When I looked into the lounge I was hoping it was empty, but the answer turned out to be, no such luck. Instead of being empty the room held quite a few w’wendaa guarding a number of prisoners, and as soon as they saw me a cheer went up.

“Chama, we knew you could not have been slain!” one of the women said for all of them, coming forward with pleasure in her mind. “These darayse are naught, and far from the ability required to best you. We feared only that they had harmed you with unfair means.”

“They tried, but happily they didn’t make it,” I answered, speaking in Centran as I stepped farther into the room because the w’wendaa had. Apparently all of our force had been equipped with both languages, and—

“Hey, sweet thing, how about putting in a word for me?” a voice called, startling me into looking around to see Kel-Ten getting to his feet. His gold outfit was dirty and sweat-stained, and a small line of dried blood showed at the corner of his mouth. “After all these hours, I think I’m getting tired of being patient.”

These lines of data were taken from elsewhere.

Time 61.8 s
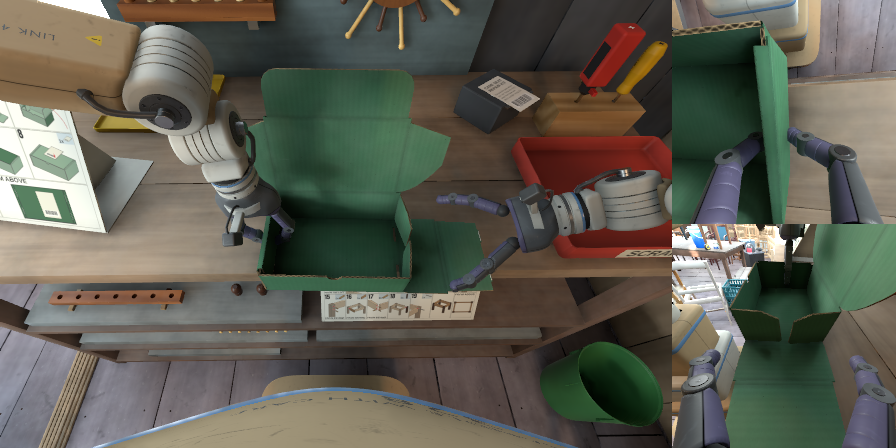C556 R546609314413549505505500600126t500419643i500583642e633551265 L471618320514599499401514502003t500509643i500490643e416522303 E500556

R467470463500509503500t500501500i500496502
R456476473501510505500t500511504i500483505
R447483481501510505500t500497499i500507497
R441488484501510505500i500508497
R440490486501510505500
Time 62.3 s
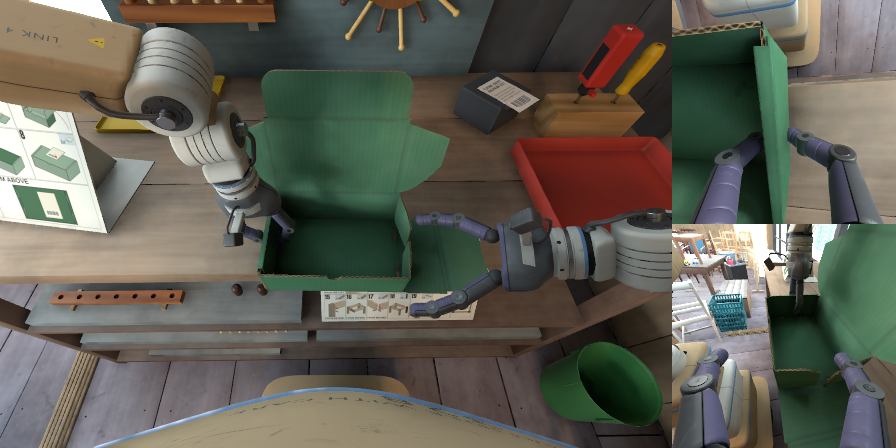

“It’s all right,” I said to the w’wenda nearest him who was reaching for her sword, then moved a few steps closer. “I’m sure the First Prime will prove to be no enemy-once the drugs and conditioning are removed from him.”

“And there’s probably more of it to remove than even I thought,” he said with a grimace, relief showing in his mind when the w’wenda took her hand from her hilt. “I spent hours asking myself why you’d left without me—and then got around to wondering why you’d found it possible to go alone when I hadn’t. I didn’t know then what sort of mind you really had, but the question was enough to start me thinking. When I faced you across the training room and felt you ordering me to have patience instead of begging me to forgive you, I knew something was going on. I thought starting a riot was the least I could do, especially after you’d gotten them ready for it by shaking them up. We were so far into it we almost got cut down by these people of yours, but they seemed to know it wasn’t them we were after.”

“They’re good at knowing things like that,” I agreed with a nod. “When they finally get things straightened out enough to turn you loose, check with one of the technicians before you use a chef to get anything to eat or drink. I know they intend getting rid of the drug programming, but I don’t know when they’ll have time for it. If they haven’t gotten around to it, use someone not in the memory to order for you.”

I started to turn away from him, relieved to have gotten through the conversation so easily, but he wasn’t through. He put a hand on my arm to stop me, and when I looked up at him he grinned.